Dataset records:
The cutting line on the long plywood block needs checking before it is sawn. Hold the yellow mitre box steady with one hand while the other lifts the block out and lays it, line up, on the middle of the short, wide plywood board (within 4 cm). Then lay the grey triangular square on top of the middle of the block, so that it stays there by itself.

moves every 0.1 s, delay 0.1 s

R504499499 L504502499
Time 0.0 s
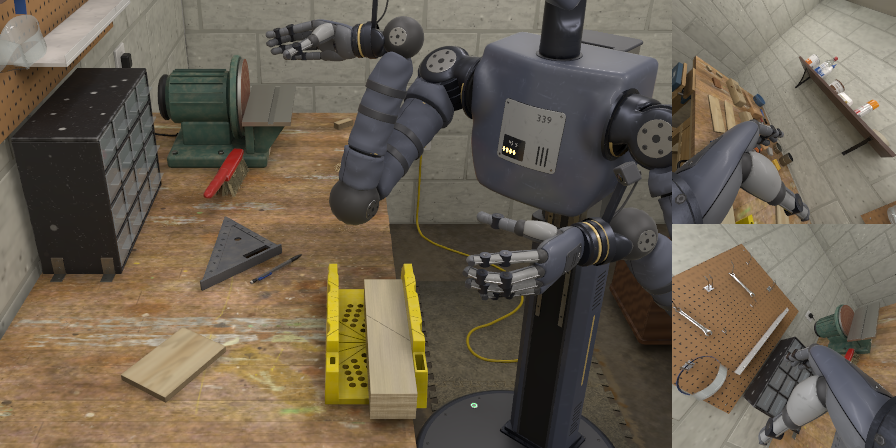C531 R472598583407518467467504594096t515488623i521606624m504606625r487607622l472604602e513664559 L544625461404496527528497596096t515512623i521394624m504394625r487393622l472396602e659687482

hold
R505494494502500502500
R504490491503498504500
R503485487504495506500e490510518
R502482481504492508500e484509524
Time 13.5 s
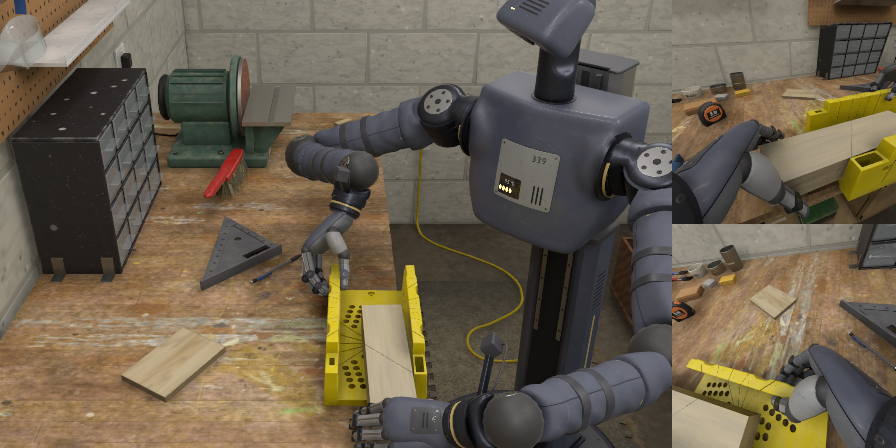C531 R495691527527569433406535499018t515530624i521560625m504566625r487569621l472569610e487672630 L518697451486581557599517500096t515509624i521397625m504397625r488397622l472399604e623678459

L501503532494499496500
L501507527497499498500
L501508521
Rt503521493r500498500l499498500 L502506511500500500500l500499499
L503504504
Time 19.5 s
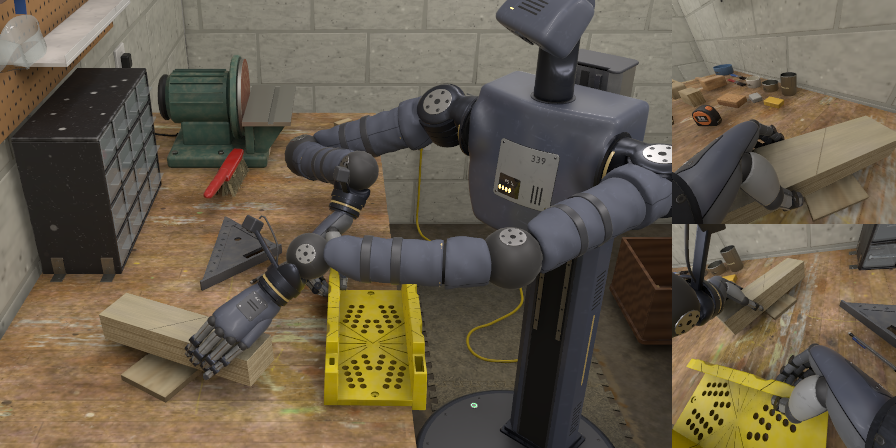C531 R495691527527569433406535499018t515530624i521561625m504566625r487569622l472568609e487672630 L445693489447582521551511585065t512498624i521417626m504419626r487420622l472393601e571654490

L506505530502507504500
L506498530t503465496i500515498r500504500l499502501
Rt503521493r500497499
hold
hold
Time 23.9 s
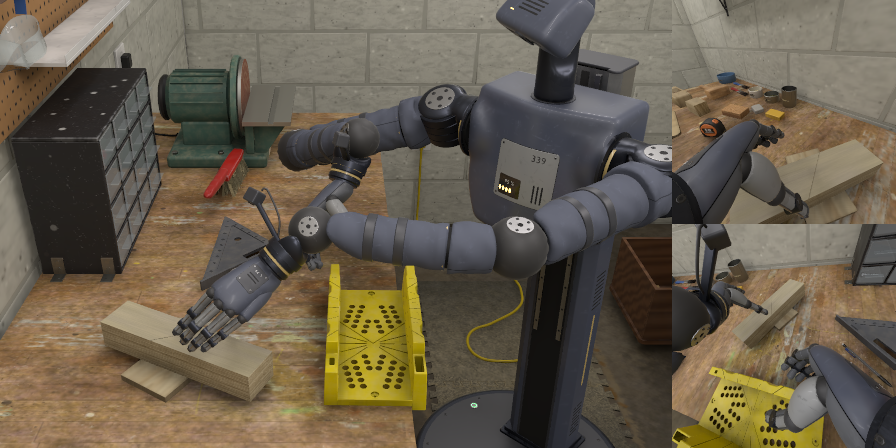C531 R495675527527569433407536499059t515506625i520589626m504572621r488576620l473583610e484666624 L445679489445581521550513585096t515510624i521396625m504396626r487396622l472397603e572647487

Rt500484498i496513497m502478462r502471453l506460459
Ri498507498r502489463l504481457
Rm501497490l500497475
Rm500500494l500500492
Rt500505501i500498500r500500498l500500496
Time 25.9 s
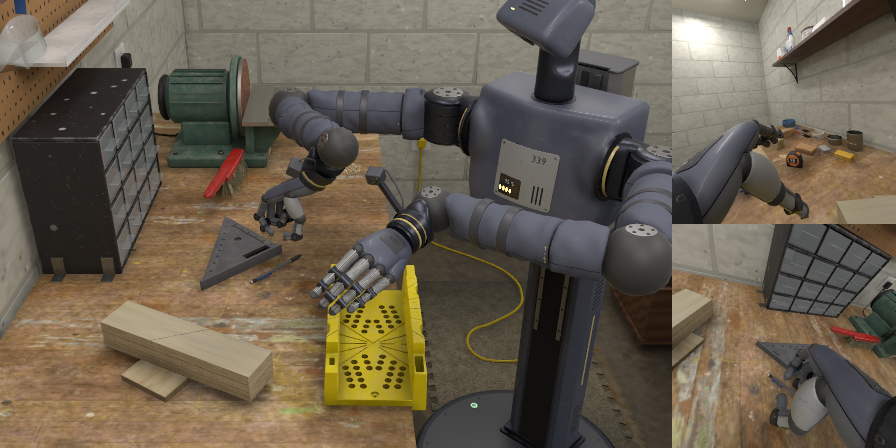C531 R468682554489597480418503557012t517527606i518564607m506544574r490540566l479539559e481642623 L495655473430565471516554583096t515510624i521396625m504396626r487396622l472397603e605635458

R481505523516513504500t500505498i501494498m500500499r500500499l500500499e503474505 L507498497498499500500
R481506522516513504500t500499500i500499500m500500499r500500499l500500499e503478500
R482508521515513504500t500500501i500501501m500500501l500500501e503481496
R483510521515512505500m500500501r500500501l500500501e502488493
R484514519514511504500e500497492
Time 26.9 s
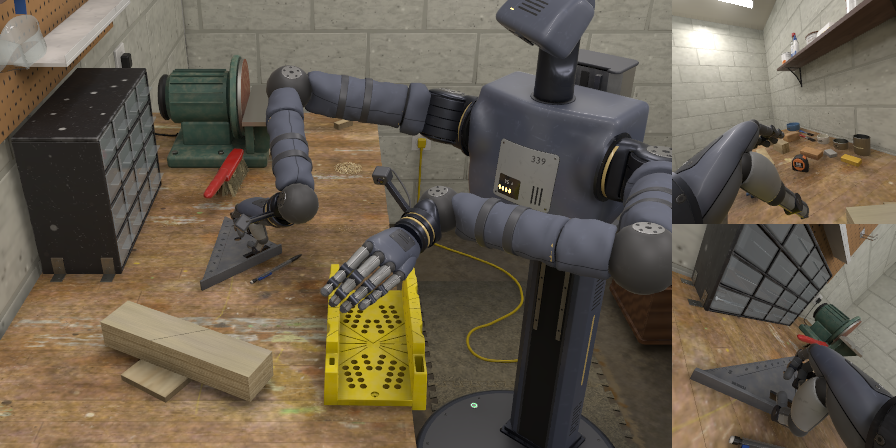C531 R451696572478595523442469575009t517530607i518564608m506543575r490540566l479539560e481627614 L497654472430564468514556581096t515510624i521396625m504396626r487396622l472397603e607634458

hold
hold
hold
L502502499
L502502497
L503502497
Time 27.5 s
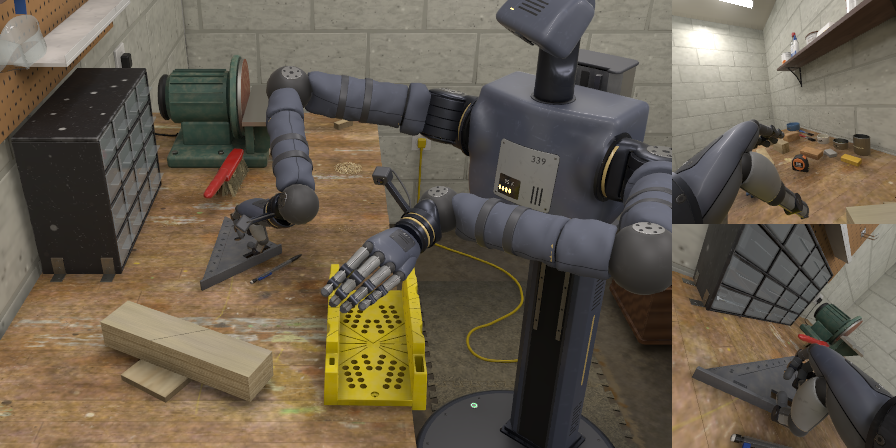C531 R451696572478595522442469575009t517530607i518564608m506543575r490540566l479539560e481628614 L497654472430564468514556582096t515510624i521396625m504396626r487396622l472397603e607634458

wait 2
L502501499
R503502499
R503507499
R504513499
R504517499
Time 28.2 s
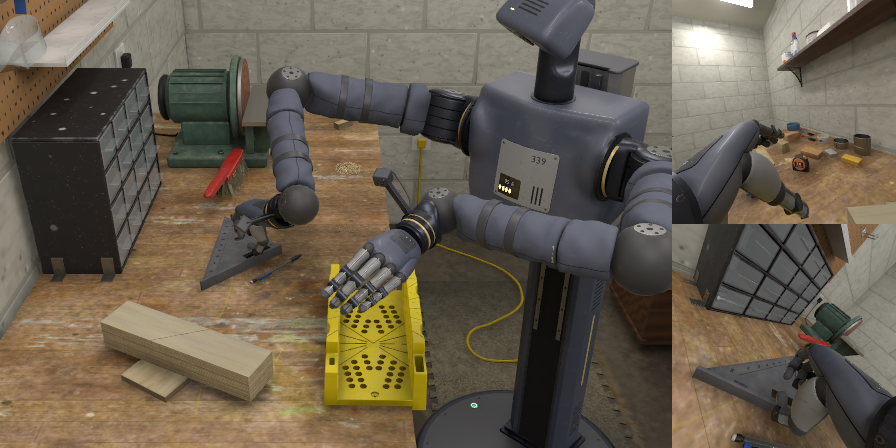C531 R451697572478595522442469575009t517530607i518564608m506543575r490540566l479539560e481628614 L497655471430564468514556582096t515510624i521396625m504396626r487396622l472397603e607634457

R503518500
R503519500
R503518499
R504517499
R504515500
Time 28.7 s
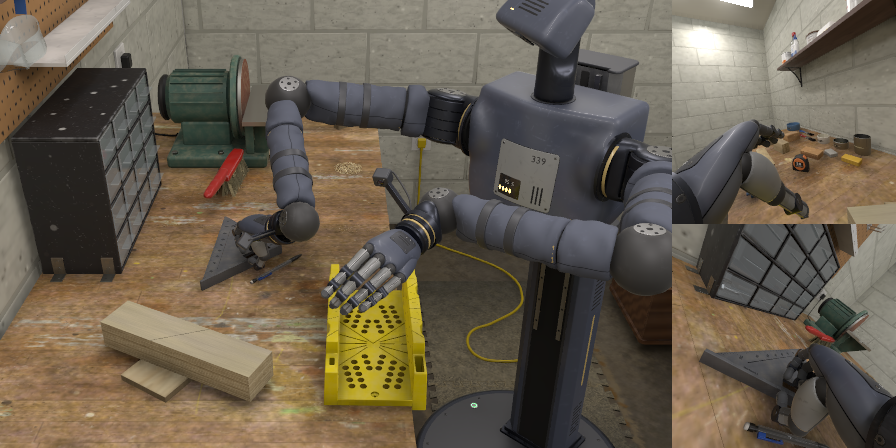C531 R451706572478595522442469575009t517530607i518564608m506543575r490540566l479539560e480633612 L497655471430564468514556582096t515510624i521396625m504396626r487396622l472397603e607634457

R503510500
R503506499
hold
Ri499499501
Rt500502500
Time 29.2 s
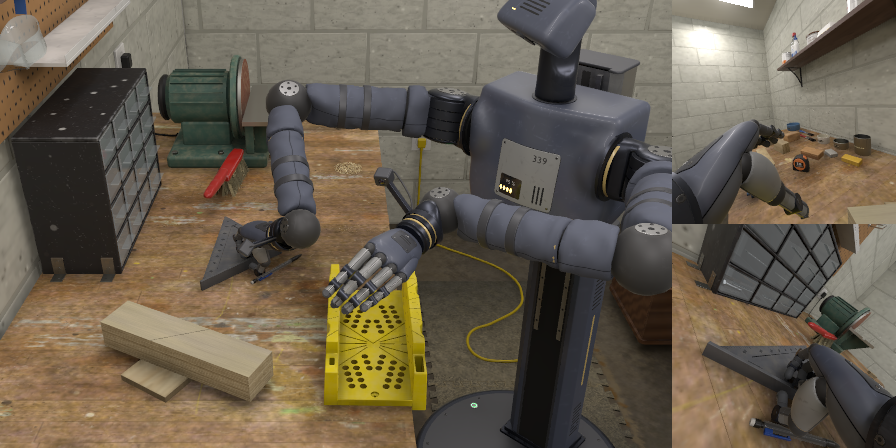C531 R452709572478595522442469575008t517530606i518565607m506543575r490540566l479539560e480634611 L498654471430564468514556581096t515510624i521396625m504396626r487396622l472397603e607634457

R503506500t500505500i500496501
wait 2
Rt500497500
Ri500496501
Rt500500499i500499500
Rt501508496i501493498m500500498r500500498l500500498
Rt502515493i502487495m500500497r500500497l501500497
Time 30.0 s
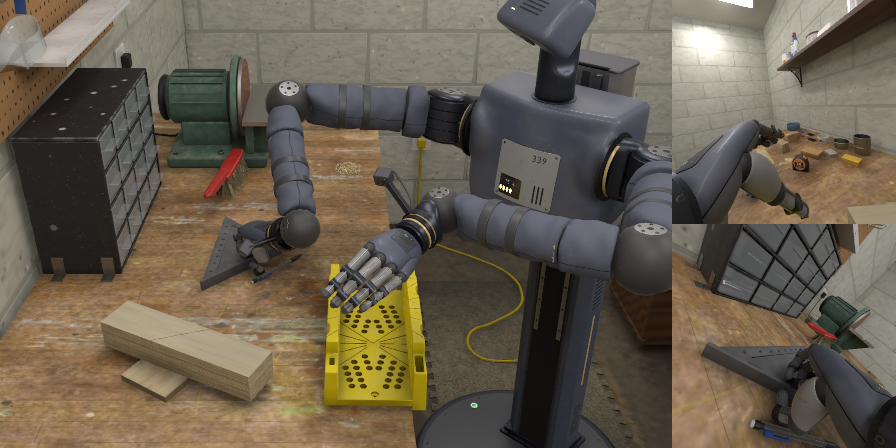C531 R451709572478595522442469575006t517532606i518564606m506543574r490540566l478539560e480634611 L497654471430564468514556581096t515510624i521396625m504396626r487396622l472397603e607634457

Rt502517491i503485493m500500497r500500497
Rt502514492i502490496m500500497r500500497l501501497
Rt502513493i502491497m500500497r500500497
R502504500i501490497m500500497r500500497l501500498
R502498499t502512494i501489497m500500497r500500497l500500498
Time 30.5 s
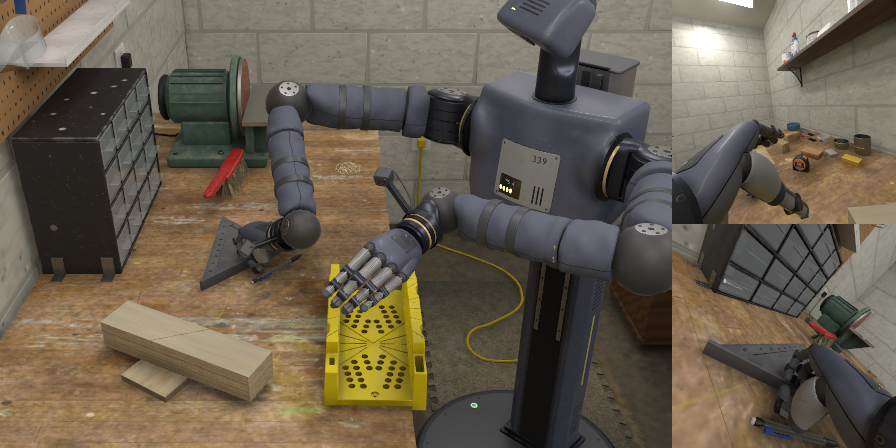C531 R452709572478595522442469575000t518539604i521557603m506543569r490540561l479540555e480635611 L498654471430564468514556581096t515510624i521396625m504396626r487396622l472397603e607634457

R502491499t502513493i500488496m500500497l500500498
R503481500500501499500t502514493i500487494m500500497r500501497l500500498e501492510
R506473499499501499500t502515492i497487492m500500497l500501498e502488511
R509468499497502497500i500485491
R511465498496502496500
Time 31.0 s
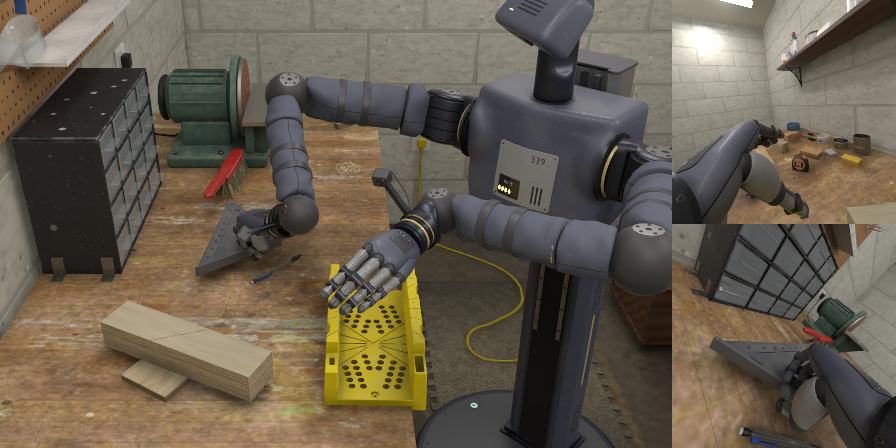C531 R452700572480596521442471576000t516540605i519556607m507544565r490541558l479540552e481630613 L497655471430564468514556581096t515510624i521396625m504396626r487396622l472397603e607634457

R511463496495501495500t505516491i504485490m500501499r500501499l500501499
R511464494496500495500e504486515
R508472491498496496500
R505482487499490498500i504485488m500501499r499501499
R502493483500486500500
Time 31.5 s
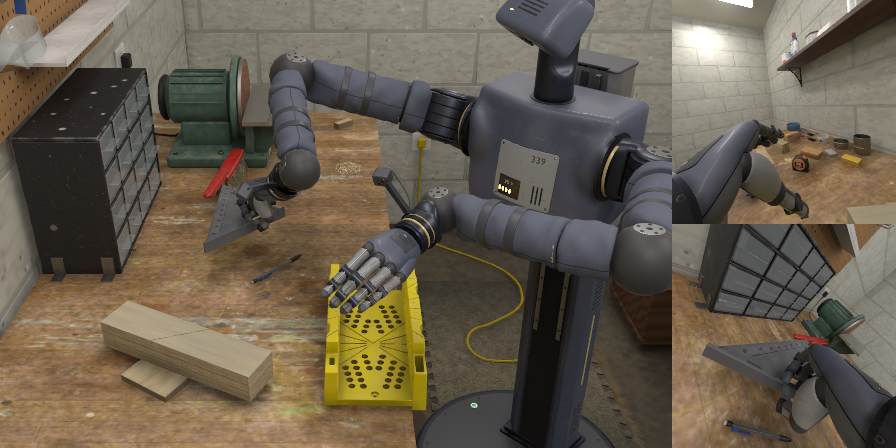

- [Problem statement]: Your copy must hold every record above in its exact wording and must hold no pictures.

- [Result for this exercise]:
The cutting line on the long plywood block needs checking before it is sawn. Hold the yellow mitre box steady with one hand while the other lifts the block out and lays it, line up, on the middle of the short, wide plywood board (within 4 cm). Then lay the grey triangular square on top of the middle of the block, so that it stays there by itself.

moves every 0.1 s, delay 0.1 s

R504499499 L504502499
Time 0.0 s
C531 R472598583407518467467504594096t515488623i521606624m504606625r487607622l472604602e513664559 L544625461404496527528497596096t515512623i521394624m504394625r487393622l472396602e659687482

hold
R505494494502500502500
R504490491503498504500
R503485487504495506500e490510518
R502482481504492508500e484509524
Time 13.5 s
C531 R495691527527569433406535499018t515530624i521560625m504566625r487569621l472569610e487672630 L518697451486581557599517500096t515509624i521397625m504397625r488397622l472399604e623678459

L501503532494499496500
L501507527497499498500
L501508521
Rt503521493r500498500l499498500 L502506511500500500500l500499499
L503504504
Time 19.5 s
C531 R495691527527569433406535499018t515530624i521561625m504566625r487569622l472568609e487672630 L445693489447582521551511585065t512498624i521417626m504419626r487420622l472393601e571654490

L506505530502507504500
L506498530t503465496i500515498r500504500l499502501
Rt503521493r500497499
hold
hold
Time 23.9 s
C531 R495675527527569433407536499059t515506625i520589626m504572621r488576620l473583610e484666624 L445679489445581521550513585096t515510624i521396625m504396626r487396622l472397603e572647487

Rt500484498i496513497m502478462r502471453l506460459
Ri498507498r502489463l504481457
Rm501497490l500497475
Rm500500494l500500492
Rt500505501i500498500r500500498l500500496
Time 25.9 s
C531 R468682554489597480418503557012t517527606i518564607m506544574r490540566l479539559e481642623 L495655473430565471516554583096t515510624i521396625m504396626r487396622l472397603e605635458

R481505523516513504500t500505498i501494498m500500499r500500499l500500499e503474505 L507498497498499500500
R481506522516513504500t500499500i500499500m500500499r500500499l500500499e503478500
R482508521515513504500t500500501i500501501m500500501l500500501e503481496
R483510521515512505500m500500501r500500501l500500501e502488493
R484514519514511504500e500497492
Time 26.9 s
C531 R451696572478595523442469575009t517530607i518564608m506543575r490540566l479539560e481627614 L497654472430564468514556581096t515510624i521396625m504396626r487396622l472397603e607634458

hold
hold
hold
L502502499
L502502497
L503502497
Time 27.5 s
C531 R451696572478595522442469575009t517530607i518564608m506543575r490540566l479539560e481628614 L497654472430564468514556582096t515510624i521396625m504396626r487396622l472397603e607634458

wait 2
L502501499
R503502499
R503507499
R504513499
R504517499
Time 28.2 s
C531 R451697572478595522442469575009t517530607i518564608m506543575r490540566l479539560e481628614 L497655471430564468514556582096t515510624i521396625m504396626r487396622l472397603e607634457

R503518500
R503519500
R503518499
R504517499
R504515500
Time 28.7 s
C531 R451706572478595522442469575009t517530607i518564608m506543575r490540566l479539560e480633612 L497655471430564468514556582096t515510624i521396625m504396626r487396622l472397603e607634457

R503510500
R503506499
hold
Ri499499501
Rt500502500
Time 29.2 s
C531 R452709572478595522442469575008t517530606i518565607m506543575r490540566l479539560e480634611 L498654471430564468514556581096t515510624i521396625m504396626r487396622l472397603e607634457

R503506500t500505500i500496501
wait 2
Rt500497500
Ri500496501
Rt500500499i500499500
Rt501508496i501493498m500500498r500500498l500500498
Rt502515493i502487495m500500497r500500497l501500497
Time 30.0 s
C531 R451709572478595522442469575006t517532606i518564606m506543574r490540566l478539560e480634611 L497654471430564468514556581096t515510624i521396625m504396626r487396622l472397603e607634457

Rt502517491i503485493m500500497r500500497
Rt502514492i502490496m500500497r500500497l501501497
Rt502513493i502491497m500500497r500500497
R502504500i501490497m500500497r500500497l501500498
R502498499t502512494i501489497m500500497r500500497l500500498
Time 30.5 s
C531 R452709572478595522442469575000t518539604i521557603m506543569r490540561l479540555e480635611 L498654471430564468514556581096t515510624i521396625m504396626r487396622l472397603e607634457

R502491499t502513493i500488496m500500497l500500498
R503481500500501499500t502514493i500487494m500500497r500501497l500500498e501492510
R506473499499501499500t502515492i497487492m500500497l500501498e502488511
R509468499497502497500i500485491
R511465498496502496500
Time 31.0 s
C531 R452700572480596521442471576000t516540605i519556607m507544565r490541558l479540552e481630613 L497655471430564468514556581096t515510624i521396625m504396626r487396622l472397603e607634457

R511463496495501495500t505516491i504485490m500501499r500501499l500501499
R511464494496500495500e504486515
R508472491498496496500
R505482487499490498500i504485488m500501499r499501499
R502493483500486500500
Time 31.5 s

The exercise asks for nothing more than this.